Distance measures (cosmology)

In a universe whose global development is described by the Friedmann equations, there is no unique measure of distance more. This contradicts the everyday human experience in the static Euclidean space, is dynamic and curved space-times as the universe but inevitable. Here, the propagation of light is significantly influenced by the space-time geometry and dynamics underlying.

Distance measurements

In shallow and static space-times, there are various methods of distance measurement, which all lead to exactly the same result, although the underlying measurement methods are very different. For example, can be determined from the transit time of a reflected signal, the distance of the targeted object at a known speed signal. This principle is used in radar measurements or the so-called " laser ranging". Other opportunities exist to derive from the apparent angular size or apparent brightness of an object whose distance. This purpose must be known the true size or the true brightness.

These three principles are also found in astrophysics, mostly, however, in a different context. They are used to determine actual luminosities or sizes of astronomical objects, or the time at which the observed object has emitted the light. For this purpose, use is made of astrophysics brightness distance, the angular diameter distance and the duration of removal. Further, there is also moved along the distance.
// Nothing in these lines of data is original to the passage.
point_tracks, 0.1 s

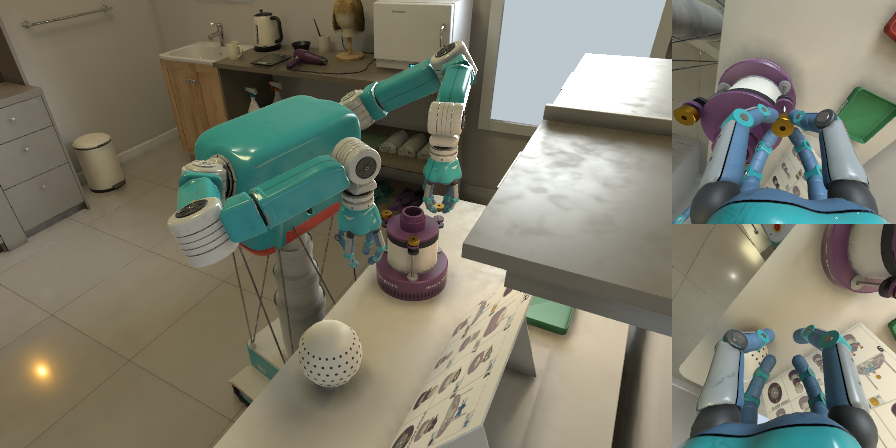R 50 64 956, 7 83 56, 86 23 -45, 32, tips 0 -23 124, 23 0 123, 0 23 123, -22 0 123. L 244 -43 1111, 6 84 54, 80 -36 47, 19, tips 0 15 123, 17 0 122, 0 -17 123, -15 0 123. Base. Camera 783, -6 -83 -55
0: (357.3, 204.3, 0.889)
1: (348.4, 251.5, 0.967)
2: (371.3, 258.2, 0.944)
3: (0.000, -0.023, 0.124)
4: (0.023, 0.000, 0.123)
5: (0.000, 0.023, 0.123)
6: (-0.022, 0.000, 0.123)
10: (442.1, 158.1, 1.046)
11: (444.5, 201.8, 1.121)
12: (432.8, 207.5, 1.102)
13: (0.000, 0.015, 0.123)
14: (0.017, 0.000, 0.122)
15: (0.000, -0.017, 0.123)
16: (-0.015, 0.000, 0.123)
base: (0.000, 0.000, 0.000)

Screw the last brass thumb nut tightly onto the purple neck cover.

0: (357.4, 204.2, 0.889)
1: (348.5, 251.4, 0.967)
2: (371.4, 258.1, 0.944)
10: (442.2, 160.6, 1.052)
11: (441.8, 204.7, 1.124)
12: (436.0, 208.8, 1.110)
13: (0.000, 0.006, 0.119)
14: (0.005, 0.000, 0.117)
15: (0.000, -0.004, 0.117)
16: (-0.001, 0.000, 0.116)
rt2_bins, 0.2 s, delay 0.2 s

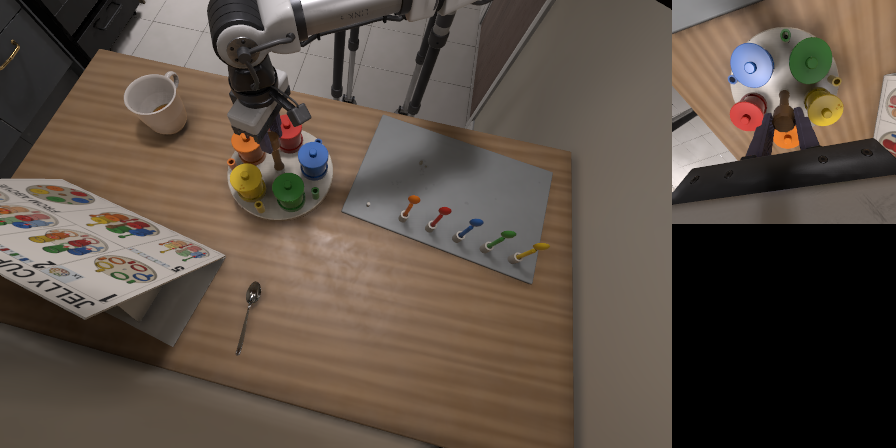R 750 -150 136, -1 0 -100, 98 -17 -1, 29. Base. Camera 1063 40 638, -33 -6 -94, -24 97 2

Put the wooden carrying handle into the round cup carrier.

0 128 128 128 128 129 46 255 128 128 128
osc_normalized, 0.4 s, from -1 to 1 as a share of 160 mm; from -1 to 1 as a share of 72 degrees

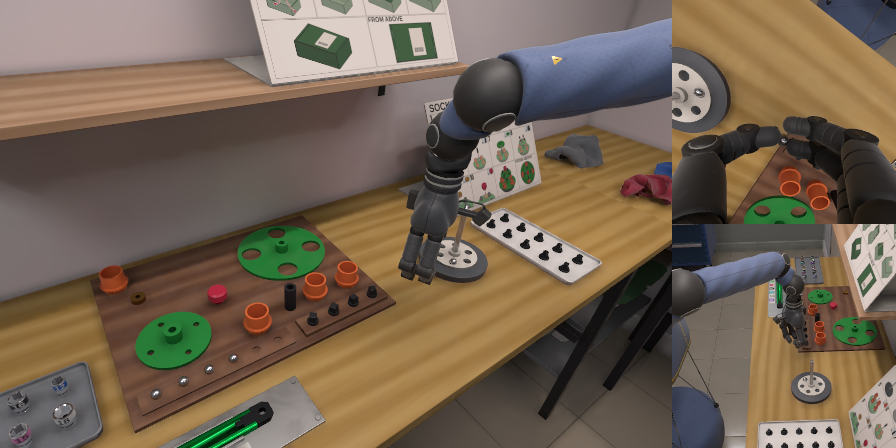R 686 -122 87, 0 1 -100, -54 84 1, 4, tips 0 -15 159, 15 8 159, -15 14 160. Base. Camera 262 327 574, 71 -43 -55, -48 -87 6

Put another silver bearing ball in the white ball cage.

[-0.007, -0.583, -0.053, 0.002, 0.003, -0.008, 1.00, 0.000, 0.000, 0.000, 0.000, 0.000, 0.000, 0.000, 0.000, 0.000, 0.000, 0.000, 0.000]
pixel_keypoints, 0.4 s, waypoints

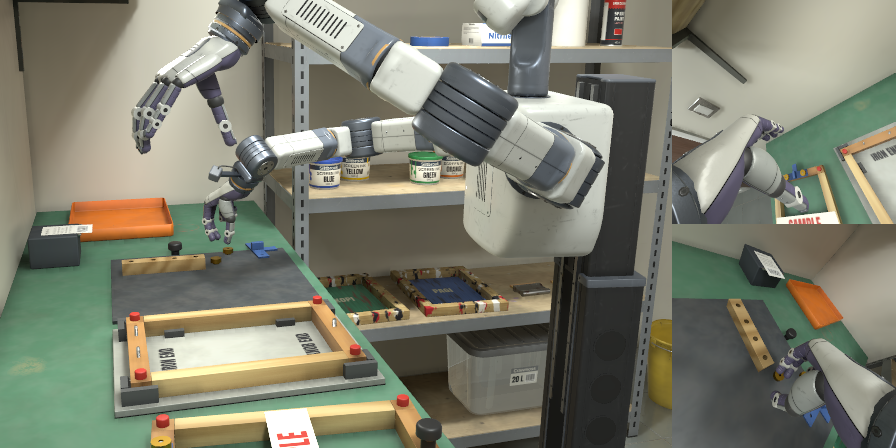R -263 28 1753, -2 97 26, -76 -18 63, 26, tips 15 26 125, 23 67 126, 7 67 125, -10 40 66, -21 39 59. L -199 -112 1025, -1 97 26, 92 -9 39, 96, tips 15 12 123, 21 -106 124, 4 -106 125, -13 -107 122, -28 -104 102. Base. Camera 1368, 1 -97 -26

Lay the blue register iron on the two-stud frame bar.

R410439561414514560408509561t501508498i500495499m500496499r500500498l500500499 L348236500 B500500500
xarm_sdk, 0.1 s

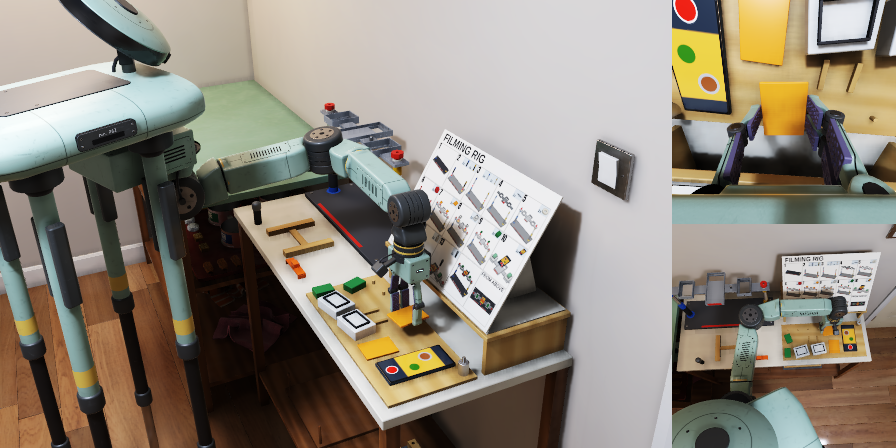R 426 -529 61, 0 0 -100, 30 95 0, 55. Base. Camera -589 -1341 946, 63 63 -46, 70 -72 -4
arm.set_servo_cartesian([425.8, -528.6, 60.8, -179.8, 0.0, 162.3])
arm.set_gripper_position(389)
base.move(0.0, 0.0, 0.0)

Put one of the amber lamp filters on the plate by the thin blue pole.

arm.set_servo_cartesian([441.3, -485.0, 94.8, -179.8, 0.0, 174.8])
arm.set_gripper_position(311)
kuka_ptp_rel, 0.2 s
As a common denominator acts the cosmological redshift, which allows the calculation of these distances as follows.

Duration Distance

The definition of the term distance (English: light travel time distance ) is based on the light propagation time between two events with the redshifts given by

Substituting the cosmological time as an integration variable with the observable redshift, we obtain

Here is the cosmological expansion factor, normalized to the value 1 to the present time. It applies (see the relativistic derivation of the cosmological redshift )

One then writes the Hubble function explicitly, one obtains the familiar expression for the term distance

A flat universe (), this integral can be solved analytically:

And this put the matter density and the vacuum energy density parameter ( cosmological constant ) dar. According to measurements with WMAP and this amount. The Hubble constant is km s - 1Mpc -1.

Comoving distance

In analogy to the term of distance gives the comoving distance (English: comoving distance). This is the distance between the source and the observer on a spacelike hypersurface, defined by events with a constant cosmological time ( today). Starting from the line element (see also Friedmann equations) arises

From which one derives

The big difference between running time and distance comoving distance is that the former is a distance over space and time. Term distance is the distance to the object as it appears to the observer, and this holds in a state of the past. Moved along that distance, however, is the distance, having the observer and the object at the same time to each other, i.e., a distance on a space-like hypersurface. In this state, the observer can not see the object, however, because the light has just been sent out from the object to him.

Angular diameter distance

The angular diameter distance (English: angular diameter distance) is defined in analogy to the Euclidean space-time, as the ratio between the source area and the solid angle under which the object appears to the observer:

Using the comoving distance, this results in

With

The function distinguishes between three-dimensional spacelike hypersurfaces of constant time with positive, vanishing or negative curvature.

Luminosity distance

Similarly, the luminosity distance ( engl: luminosity distance) results from the analogy to Euclidean geometry. Given the late arrival of photons at the observer by the intervening expansion of the universe, its redshift and the photon number conservation, we obtain

General characteristics of the different distance definitions

Through the pre-factors of and the non-linearity of, have neither the angular diameter distance nor the luminosity distance an additive property. Considering two objects 1 and 3, with an intervening object 2, the distance between 1 and 3 does not equal the sum of the distances between the object 1 and 2, and the object 2 and 3:

The term of distance and the comoving distance, however, are additive.

Numerical examples

For the following redshifts, the various distances (in billions of light-years ) to the observer ( ) result:

Here it is noticeable that the angular diameter distance is not a monotonic function of redshift, but has a maximum, to then again be smaller. This means that the same object for increasing redshifts appear ever smaller, reached at a minimum, and the observer appears again larger for larger distances.

The term distance is aiming for a constant value ( the value of the age of the universe in light years ) for infinitely large redshifts. The luminosity distance, however, strives to infinity, that is, the apparent brightness of an object decreases with increasing redshift from very strong. In fact, the surface brightness decreases.

Application Examples

A galaxy have the redshift 0.5. Thus, it appears that the light from it was five billion years traveling to the observer, and thus its running time distance to 5.0 billion light years. If you want to from the apparent magnitude of the galaxy close (eg Magnitude = 22) on their actual brightness, we may not use the term distance, but you have to use the luminosity distance. This is 9.1 billion light years. Analogous to this is the size determination: If the galaxy to the observer at an angle of 5 arc seconds, so you have to use the angular diameter distance of 4.1 billion light years to their actual size to be able to determine ( 99600 light years) on the tangent function.